How do barrels form in somatosensory cortex?

Abstract

The somatosensory cortex of many rodents, lagomorphs, and marsupials contains distinct cytoarchitectonic features named "barrels" that reflect the pattern of large facial whiskers on the snout. Barrels are composed of clustered thalamocortical afferents relaying sensory information from one whisker surrounded by cell-dense walls or "barrels" in layer 4 of the cortex. In many ways, barrels are a simple and relatively accessible canonical cortical column, making them a common model system for the examination of cortical development and function. Despite their experimental accessibility and popularity, we still lack a basic understanding of how and why barrels form in the first place. In this review, we will examine what is known about mechanisms of barrel development, focusing specifically on the recent literature using the molecular-genetic power of mice as a model system for examining brain development.

Figure 1

Barrels can be visualized by cytochrome oxidase (CO) and Nissl histochemistry. (A) CO staining in flattened tangential section through layer 4 showing the barrel field. (B) Nissl histochemistry showing postsynaptic layer 4 neurons segregate into barrels with cell-dense walls and cell-sparse hollows. (C) The spatial arrangement of whiskers on the face are recapitulated in the brain stem as “barrelettes,” in the thalamus as “barreloids,” and in the somatosensory cortex as “barrels.”

Figure 2

Schematic barrel phenotypes in various mutant mice. (A) Barrel pattern in wildtype (WT) mice. Blue is thalamocortical (TC) axons clustered in the center of barrels (similar to the CO pattern).

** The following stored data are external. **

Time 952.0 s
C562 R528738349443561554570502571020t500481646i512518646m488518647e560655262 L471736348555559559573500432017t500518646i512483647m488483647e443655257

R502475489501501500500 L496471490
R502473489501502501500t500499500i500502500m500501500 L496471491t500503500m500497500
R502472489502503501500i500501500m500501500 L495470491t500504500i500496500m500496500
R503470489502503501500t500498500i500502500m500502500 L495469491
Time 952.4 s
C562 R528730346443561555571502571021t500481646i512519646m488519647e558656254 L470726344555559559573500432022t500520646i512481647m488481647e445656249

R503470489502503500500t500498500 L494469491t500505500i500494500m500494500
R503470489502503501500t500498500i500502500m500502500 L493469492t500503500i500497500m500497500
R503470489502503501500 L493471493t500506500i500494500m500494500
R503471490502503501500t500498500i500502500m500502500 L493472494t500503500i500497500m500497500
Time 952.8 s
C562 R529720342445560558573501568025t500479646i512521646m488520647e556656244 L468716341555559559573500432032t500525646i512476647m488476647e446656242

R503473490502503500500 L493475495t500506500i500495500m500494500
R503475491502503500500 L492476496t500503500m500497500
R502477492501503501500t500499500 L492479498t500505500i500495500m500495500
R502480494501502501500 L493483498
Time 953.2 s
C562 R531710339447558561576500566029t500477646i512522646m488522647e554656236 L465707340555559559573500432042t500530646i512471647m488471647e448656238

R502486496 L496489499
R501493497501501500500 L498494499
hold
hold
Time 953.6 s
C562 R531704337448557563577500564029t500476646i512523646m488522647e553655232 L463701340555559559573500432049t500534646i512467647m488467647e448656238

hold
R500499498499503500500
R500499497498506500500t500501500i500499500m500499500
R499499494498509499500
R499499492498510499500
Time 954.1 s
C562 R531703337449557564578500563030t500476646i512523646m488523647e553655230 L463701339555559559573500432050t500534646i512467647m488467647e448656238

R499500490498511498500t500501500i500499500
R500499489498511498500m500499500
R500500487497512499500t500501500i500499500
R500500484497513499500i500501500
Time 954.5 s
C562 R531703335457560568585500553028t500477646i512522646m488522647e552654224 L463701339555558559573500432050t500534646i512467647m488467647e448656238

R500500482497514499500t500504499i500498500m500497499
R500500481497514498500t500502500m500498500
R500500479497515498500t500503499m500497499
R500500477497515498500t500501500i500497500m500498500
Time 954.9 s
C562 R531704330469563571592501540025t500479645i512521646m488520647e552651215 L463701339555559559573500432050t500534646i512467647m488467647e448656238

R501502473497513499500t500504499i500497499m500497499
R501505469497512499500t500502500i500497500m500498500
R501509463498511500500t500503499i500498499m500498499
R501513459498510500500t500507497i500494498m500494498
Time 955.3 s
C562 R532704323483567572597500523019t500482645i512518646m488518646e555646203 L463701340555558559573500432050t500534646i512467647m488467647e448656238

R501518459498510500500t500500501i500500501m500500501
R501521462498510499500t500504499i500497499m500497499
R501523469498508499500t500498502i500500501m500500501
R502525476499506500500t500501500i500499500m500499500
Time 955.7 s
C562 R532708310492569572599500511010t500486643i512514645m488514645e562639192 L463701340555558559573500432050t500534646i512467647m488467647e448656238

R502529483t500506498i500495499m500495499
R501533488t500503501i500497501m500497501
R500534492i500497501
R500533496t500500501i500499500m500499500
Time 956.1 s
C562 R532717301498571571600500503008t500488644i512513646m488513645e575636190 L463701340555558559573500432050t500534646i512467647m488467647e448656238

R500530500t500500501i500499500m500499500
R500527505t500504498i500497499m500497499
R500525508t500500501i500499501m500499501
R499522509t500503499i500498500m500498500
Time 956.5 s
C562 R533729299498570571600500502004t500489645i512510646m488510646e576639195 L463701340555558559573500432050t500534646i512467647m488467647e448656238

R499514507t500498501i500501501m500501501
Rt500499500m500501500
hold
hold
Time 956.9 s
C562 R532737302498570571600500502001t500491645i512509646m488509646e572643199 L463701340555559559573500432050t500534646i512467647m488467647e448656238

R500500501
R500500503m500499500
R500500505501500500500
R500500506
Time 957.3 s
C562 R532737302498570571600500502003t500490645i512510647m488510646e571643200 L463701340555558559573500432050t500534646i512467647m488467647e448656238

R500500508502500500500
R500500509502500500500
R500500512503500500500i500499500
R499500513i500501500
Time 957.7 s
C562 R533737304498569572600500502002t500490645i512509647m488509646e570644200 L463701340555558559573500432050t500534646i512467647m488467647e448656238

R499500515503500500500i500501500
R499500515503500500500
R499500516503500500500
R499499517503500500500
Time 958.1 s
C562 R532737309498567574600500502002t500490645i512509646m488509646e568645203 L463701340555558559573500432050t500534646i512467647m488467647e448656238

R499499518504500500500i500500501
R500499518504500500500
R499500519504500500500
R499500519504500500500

Orange is layer 4 cortical neurons arranged into barrels, which ring the TC afferent clusters. (B) In a group of barrel mutants, such as Cx-NR1 knock out (KO), mGluR5 KO, PLC-β KO, and PKARIIβ KO mice, TC axon clustering into a barrel pattern is intact (blue), but layer 4 barrel walls are missing (orange). (C) In a group of severe barrel mutants, all barrel features appear to be missing, including TC afferent clustering and layer 4 barrel walls. Mutants of this type include AC1 KO, 5-HTT KO, MAO KO, GAP-43 KO, NF1 KO, NeuroD2 KO, and Cx LMO4 KO mice. Note that no known mutant has intact layer 4 (Nissl) barrels but absent TC afferent (CO) barrels.

Figure 3

Pre- and postsynaptic mechanisms of barrel map formation at thalamocortical synapses. Presynaptic: action potentials activate voltage-gated Ca2+ channels (VGCC). The increase in Ca2+ concentration at axon terminals triggers glutamate neurotransmitter release. Intracellular Ca2+ also activates adenylyl cylase 1 (AC1), which catalyzes the formation of cAMP. cAMP, in turn, activates PKA. PKA regulates neurotransmitter release directly via the phosphorylation of RIM1α.61 In addition, PKA may regulate thalamocortical axon clustering into a barrel pattern via changes in the expression of a number of proteins through modulation of nuclear transduction. 5-HT at the synaptic cleft is released by nerve terminals originating in the raphe nuleus. 5-HT can be transported into the axon terminal by 5-HTT and packaged into vesicles by VMAT2. Excess intracellular 5-HT is degraded by MAOA. The presence of 5-HT1B receptors on thalamocortical axon terminals, when activated by binding to extracellular 5-HT, may negatively regulate AC1 activity via G-proteins. Postsynaptic: two major signal pathways regulating barrel map formation occur in layer 4 postsynaptic neurons: AC1–cAMP–PKA and Ras–GAP–MAPK. Glutamate released from presynaptic terminals activates glutamate receptors, including mGluRs, AMPARs, and NMDARs. The simultaneous binding of glutamate and postsynaptic depolarization activates NMDARs, allowing Ca2+ to flow through NMDARs and VGCCs. The increased Ca2+ concentration thereby activates postsynaptic AC1 and PKA. PKA phosphorylates AMPARs, facilitating AMPAR traffic to the membrane. mGluR5 activates PLCβ (phospholipase C-β), which acts through the Ras–GAP–Erk(MAPK) pathway. mGluR5s may interact with the AC1–cAMP–PKA signal pathway via Gq proteins. Neurofibromatosis type 1 (NF1) is one of a family of Ras–GAP proteins that negatively regulates Ras–Erk (MAPK). Together with NeuroD2 and LMO4, signals converge into the nucleus, influencing the expression of proteins in cortical neurons responsible for their aggregation into barrel walls and orienting their dendrites toward barrel hollows.